If you have an existing domain without rich field metadata:

// Before — minimal metadata
{
  "name": "ClassID",
  "type": "text"
}

Enhance to enable form generation:

// After — rich metadata
{
  "name": "ClassID",
  "type": "lookup",
  "required": false,
  "references": "classes",
  "displayField": "ClassName",
  "filterable": true,
  "description": "Filter to specific class or leave blank for all classes"
}

This is a non-breaking change as long as you don't change field names or make previously-optional fields required. Increment your domain version from 1.3.0 to 1.4.0 and republish.

Existing users will see enhanced parameter forms the next time they generate reports.


Summary

Automatic form generation is what makes the Data Publisher platform scalable for domain developers. Define your table structure once with rich metadata. The platform handles:

  • ✅ Rendering appropriate input controls based on field types
  • ✅ Populating dropdowns from related tables
  • ✅ Validating user input client-side and server-side
  • ✅ Passing structured parameters to the merge engine
  • ✅ Building filter queries automatically

Your 20 templates get 20 parameter forms with zero additional code.

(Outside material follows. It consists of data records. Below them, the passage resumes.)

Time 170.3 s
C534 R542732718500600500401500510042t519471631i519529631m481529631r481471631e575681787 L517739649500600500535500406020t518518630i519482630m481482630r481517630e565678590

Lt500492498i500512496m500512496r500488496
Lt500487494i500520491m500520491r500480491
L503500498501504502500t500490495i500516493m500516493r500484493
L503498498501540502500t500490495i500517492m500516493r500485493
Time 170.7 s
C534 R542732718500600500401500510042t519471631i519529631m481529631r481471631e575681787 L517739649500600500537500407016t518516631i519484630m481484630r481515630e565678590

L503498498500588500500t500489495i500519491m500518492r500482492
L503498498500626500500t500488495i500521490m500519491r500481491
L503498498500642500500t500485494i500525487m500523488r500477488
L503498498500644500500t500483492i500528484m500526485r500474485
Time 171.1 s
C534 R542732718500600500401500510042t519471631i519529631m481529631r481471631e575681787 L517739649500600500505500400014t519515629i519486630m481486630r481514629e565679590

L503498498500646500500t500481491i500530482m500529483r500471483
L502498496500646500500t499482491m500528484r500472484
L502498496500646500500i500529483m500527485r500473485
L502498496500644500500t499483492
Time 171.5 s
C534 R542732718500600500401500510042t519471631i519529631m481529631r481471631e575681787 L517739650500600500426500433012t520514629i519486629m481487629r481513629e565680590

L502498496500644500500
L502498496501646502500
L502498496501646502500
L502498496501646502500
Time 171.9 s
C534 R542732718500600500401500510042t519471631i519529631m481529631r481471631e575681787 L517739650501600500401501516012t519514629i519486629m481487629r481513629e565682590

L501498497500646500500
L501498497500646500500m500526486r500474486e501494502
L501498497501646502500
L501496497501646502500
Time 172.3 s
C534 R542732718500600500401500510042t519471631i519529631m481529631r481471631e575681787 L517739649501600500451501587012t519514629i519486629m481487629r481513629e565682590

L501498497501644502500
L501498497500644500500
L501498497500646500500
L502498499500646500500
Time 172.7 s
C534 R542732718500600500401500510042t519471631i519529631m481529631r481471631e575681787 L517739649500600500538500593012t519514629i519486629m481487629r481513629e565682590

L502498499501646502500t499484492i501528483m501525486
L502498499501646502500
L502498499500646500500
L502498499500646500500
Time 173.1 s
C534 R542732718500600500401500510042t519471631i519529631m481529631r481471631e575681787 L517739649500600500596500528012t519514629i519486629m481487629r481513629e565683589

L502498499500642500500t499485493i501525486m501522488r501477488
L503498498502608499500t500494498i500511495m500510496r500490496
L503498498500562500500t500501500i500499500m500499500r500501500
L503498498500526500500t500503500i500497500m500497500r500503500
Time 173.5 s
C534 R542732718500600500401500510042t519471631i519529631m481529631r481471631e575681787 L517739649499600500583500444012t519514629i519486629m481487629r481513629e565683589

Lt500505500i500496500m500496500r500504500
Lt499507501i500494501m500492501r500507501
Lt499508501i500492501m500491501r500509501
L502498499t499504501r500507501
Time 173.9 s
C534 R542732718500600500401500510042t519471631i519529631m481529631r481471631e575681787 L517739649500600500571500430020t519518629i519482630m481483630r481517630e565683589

The key is comprehensive field metadata in domain-config.json:

  • Use type: "lookup" for all foreign keys
  • Specify references and displayField for smart dropdowns
  • Mark essential filters as required: true
  • Set filterable: false for fields that don't make sense as filters
  • Provide options arrays for select fields
  • Use descriptive field names that become clear form labels

With table groups (Chapter 4.5) providing intuitive navigation and automatic form generation (this chapter) providing zero-code parameter collection, your domain is ready for template generation — that's Chapter 5.